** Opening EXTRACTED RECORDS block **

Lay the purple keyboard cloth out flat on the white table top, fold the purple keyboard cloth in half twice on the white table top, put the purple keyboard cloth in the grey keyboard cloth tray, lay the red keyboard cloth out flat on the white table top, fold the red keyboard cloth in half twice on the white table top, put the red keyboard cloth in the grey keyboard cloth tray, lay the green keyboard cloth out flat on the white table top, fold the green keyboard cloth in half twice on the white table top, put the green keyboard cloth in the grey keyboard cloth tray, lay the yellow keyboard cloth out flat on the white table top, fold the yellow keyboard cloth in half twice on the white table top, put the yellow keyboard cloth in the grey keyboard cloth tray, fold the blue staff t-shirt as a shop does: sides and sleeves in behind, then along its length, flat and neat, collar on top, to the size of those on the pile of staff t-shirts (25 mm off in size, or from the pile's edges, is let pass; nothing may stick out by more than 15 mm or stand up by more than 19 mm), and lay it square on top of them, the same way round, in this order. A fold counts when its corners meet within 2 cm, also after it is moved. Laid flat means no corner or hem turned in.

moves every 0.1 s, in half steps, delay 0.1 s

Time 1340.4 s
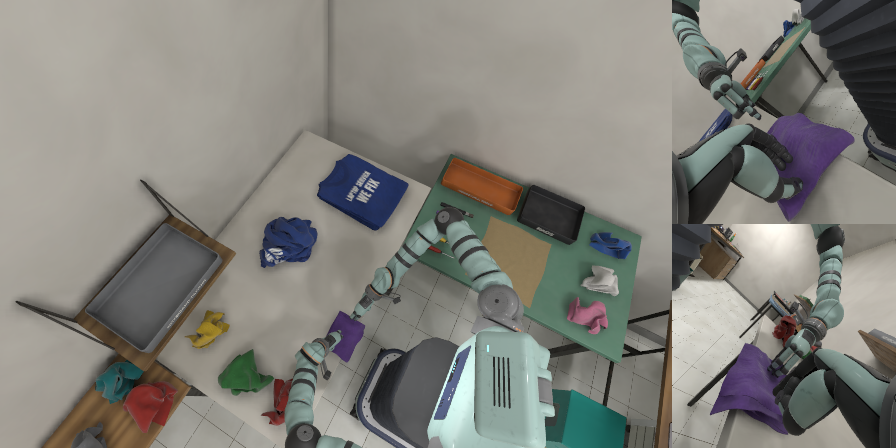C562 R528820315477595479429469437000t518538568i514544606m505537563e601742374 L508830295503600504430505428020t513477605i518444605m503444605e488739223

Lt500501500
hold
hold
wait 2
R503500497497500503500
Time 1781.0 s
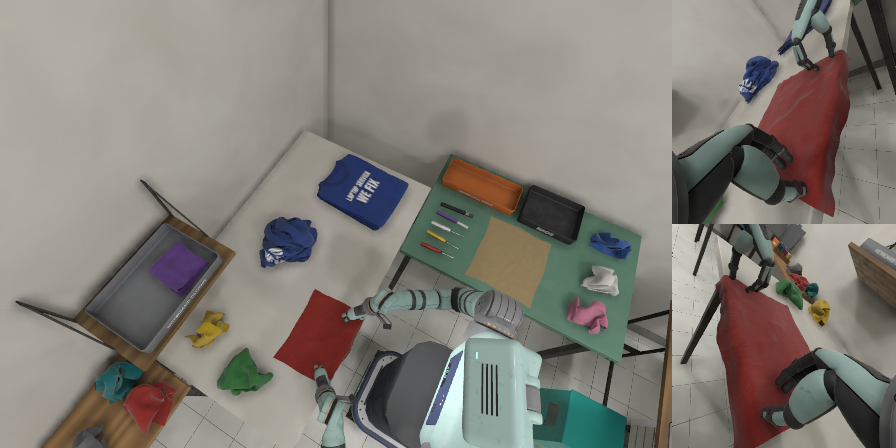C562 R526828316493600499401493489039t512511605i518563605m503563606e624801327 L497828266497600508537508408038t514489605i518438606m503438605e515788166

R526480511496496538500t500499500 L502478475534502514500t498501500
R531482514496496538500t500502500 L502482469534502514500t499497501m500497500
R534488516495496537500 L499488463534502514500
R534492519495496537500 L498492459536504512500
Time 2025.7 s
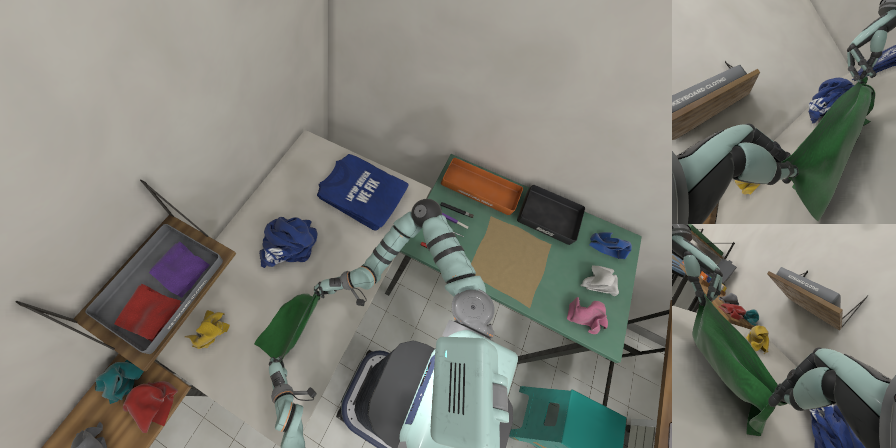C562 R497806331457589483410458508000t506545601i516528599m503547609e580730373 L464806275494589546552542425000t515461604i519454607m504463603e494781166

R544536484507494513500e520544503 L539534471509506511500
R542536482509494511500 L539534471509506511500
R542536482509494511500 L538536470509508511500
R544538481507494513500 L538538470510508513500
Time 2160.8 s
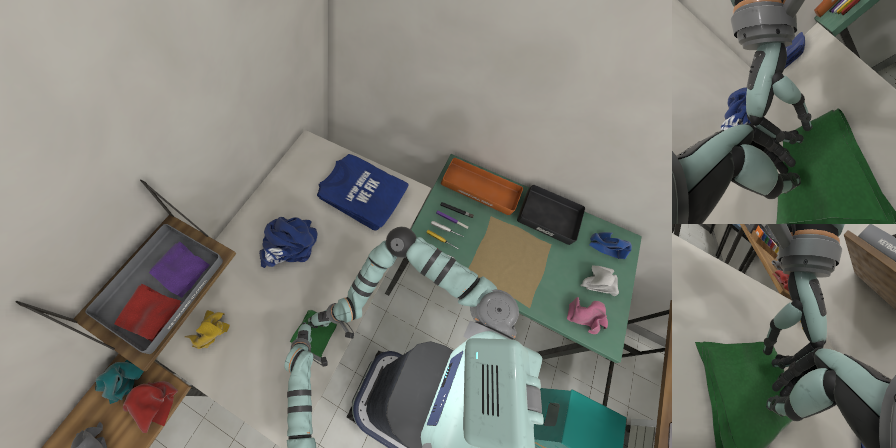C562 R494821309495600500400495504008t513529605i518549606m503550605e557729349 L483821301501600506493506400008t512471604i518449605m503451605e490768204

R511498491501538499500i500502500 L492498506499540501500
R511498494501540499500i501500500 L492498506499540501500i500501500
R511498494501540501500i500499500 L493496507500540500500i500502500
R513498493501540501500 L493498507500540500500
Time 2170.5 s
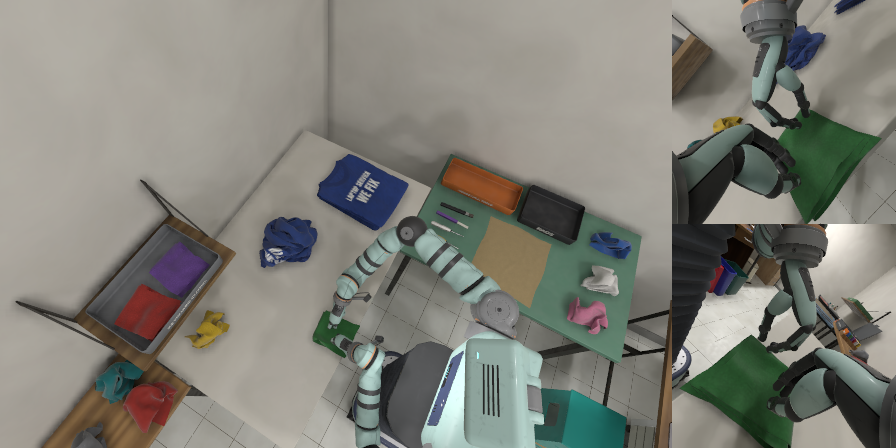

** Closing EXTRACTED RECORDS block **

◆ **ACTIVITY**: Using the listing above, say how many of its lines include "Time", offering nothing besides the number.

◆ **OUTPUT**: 5